If the growth rate H = a'/a really does level out at a constant then each year a distance will increase by a bit more than it increased last year.

Just like if the bank pays a constant interest rate of, say, 1%, your savings will increase by a bit more than they did the previous year.
 
  • #33
As per so called "cosmological constant", lambda, Einstein himself called it "his biggest blunder".
Now it apears that lambda is real after all.
More interesting thing is that lambda may not be a constant at all, only may grow with progress of time.
This could lead to an interesting end of the world scenario, still two dozens of billions years away at least, where everything disentangles and all components (galaxies, then stellar systems, then stars and planets, then chemical molecules, then atoms, then hadrons, then any gravitational singularities (if exist)) would disentangle and any basic components left (photons, leptons, quarks) would inflate away from each other to infinity, to form some bizarre singularity like phenomenon named Big Rip.
Essentially you would end up with situation where each basic building block of matter is surrounded by a separate, "personal" event horizon, so no interaction would be possible.
In such scenario entropy in any point of space would reach maximum possible value, hence time would end.
Last year some evidence indicating possibility of such an outcome was published.
 
Last edited:
  • #34
Martin0001 said:
Last year some evidence indicating possibility of such an outcome was published.

Reference, please?
 
  • #37
Chalnoth said:
That's not evidence. It's a hypothetical model.
Correct.
I should rather use word "speculation".
Evidence should rely on obsevation.
Nevertheless interesting.
 
  • #38
Martin0001 said:
Essentially you would end up with situation where each basic building block of matter is surrounded by a separate, "personal" event horizon, so no interaction would be possible.
In such scenario entropy in any point of space would reach maximum possible value, hence time would end.
Last year some evidence indicating possibility of such an outcome was published.

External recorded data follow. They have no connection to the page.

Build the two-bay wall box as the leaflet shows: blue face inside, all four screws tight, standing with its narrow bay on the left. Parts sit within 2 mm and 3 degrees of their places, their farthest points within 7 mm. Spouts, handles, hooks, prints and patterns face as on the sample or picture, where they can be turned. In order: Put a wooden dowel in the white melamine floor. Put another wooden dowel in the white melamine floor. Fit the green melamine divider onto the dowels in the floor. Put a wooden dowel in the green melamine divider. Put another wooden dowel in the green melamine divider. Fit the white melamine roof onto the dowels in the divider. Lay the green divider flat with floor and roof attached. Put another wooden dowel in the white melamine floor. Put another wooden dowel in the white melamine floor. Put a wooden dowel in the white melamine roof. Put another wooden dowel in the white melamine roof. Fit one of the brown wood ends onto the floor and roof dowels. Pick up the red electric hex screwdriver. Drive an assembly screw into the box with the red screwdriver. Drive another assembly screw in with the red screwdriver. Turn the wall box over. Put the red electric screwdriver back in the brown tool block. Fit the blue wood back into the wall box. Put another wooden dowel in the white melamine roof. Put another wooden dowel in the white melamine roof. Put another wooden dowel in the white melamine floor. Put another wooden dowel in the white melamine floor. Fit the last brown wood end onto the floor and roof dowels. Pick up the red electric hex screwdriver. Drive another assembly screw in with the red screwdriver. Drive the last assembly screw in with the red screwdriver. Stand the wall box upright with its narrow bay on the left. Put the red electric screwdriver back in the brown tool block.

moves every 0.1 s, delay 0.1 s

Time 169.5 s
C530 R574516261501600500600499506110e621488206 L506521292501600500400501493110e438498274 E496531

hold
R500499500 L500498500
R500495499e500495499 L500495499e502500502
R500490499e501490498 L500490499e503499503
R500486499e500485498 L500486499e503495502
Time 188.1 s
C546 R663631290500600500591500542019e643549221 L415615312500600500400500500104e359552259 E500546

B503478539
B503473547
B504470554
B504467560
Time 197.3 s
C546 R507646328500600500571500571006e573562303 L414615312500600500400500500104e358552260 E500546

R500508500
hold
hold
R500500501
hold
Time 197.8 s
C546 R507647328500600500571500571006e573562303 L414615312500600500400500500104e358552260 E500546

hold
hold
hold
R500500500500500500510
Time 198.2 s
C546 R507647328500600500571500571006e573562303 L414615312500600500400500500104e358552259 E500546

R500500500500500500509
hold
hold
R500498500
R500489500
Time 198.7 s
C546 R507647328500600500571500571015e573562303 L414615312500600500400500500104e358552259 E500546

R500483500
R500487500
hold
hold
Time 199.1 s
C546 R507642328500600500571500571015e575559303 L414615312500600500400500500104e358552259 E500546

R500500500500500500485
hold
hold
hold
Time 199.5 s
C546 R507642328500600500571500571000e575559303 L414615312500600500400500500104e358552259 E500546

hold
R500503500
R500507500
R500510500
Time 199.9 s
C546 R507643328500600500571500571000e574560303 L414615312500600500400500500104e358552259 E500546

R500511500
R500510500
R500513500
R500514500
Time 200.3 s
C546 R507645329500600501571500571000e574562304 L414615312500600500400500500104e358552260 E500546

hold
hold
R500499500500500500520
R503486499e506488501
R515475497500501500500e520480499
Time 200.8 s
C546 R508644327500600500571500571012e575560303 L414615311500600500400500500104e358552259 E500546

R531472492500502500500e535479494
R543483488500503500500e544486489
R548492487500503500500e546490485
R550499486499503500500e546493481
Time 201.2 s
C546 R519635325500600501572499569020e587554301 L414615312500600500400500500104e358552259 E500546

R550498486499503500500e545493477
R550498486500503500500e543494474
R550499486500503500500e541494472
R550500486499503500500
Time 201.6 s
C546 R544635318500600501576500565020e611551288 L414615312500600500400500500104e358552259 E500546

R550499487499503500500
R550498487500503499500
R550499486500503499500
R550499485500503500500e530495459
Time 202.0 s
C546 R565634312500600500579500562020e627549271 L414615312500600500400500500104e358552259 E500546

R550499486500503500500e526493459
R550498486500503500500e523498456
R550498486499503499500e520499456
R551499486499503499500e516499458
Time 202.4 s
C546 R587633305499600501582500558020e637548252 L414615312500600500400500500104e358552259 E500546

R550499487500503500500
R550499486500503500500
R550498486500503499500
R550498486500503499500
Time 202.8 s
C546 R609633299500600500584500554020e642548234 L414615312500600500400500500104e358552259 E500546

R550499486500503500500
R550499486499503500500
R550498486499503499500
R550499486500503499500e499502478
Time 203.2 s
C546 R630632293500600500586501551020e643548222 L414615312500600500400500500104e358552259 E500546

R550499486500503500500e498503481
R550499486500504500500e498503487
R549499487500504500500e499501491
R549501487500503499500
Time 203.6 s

This is extremely interesting.
If such a circumstance actually occurs, then reality itself may actually stop. (Quantum mechanics explanation)
According to the Copenhagen interpretation, there are no properties of reality if nothing is there to "observe" or interact with it.
Fascinating stuff! Thanks for sharing that
 
  • #39
Martin0001 said:
As per so called "cosmological constant", lambda, Einstein himself called it "his biggest blunder".
Now it apears that lambda is real after all.
More interesting thing is that lambda may not be a constant at all, only may grow with progress of time.
...
... any basic components left (photons, leptons, quarks) would inflate away from each other to infinity, to form some bizarre singularity like phenomenon named Big Rip.
...
Last year some evidence indicating possibility of such an outcome was published.

PeterDonis said:
Reference, please?

Martin0001 said:
http://journals.aps.org/prd/abstract/10.1103/PhysRevD.91.043532#nf

Chalnoth said:
That's not evidence. It's a hypothetical model.

Martin0001 said:
Correct.
I should rather use word "speculation".
...
Here's the paper involved in this exchange, so we can understand it better if we want:
http://arxiv.org/abs/1409.4918
A New Approach to Cosmological Bulk Viscosity
Marcelo M. Disconzi, Thomas W. Kephart, Robert J. Scherrer
(Submitted on 17 Sep 2014 (v1), last revised 6 Feb 2015 (this version, v2))
We examine the cosmological consequences of an alternative to the standard expression for bulk viscosity, one which was proposed to avoid the propagation of superluminal signals without the necessity of extending the space of variables of the theory. The Friedmann equation is derived for this case, along with an expression for the effective pressure. We find solutions for the evolution of the density of a viscous component, which differs markedly from the case of conventional Eckart theory; our model evolves toward late-time phantom-like behavior with a future singularity. Entropy production is addressed, and some similarities and differences to approaches based on the Mueller-Israel-Stewart theory are discussed.
6 pages. To appear in Physical Review D
 
  • #40
quantumphysics said:
According to the Copenhagen interpretation, there are no properties of reality if nothing is there to "observe" or interact with it.
We've observed wavefunction collapse without directly observing the wavefunction being collapsed:
http://journals.aps.org/prl/abstract/10.1103/PhysRevLett.77.4887

So no, observers definitely aren't required. Collapse occurs as a result of interactions between systems.
 
  • #41
Chalnoth said:
We've observed wavefunction collapse without directly observing the wavefunction being collapsed:
http://journals.aps.org/prl/abstract/10.1103/PhysRevLett.77.4887

So no, observers definitely aren't required. Collapse occurs as a result of interactions between systems.
But if you have only a single particle within each event horizon, how any interaction could be possible?
 
  • #42
Martin0001 said:
But if you have only a single particle within each event horizon, how any interaction could be possible?
Assuming a cosmological constant, there would still be interaction with the Hawking radiation produced by the cosmological horizon.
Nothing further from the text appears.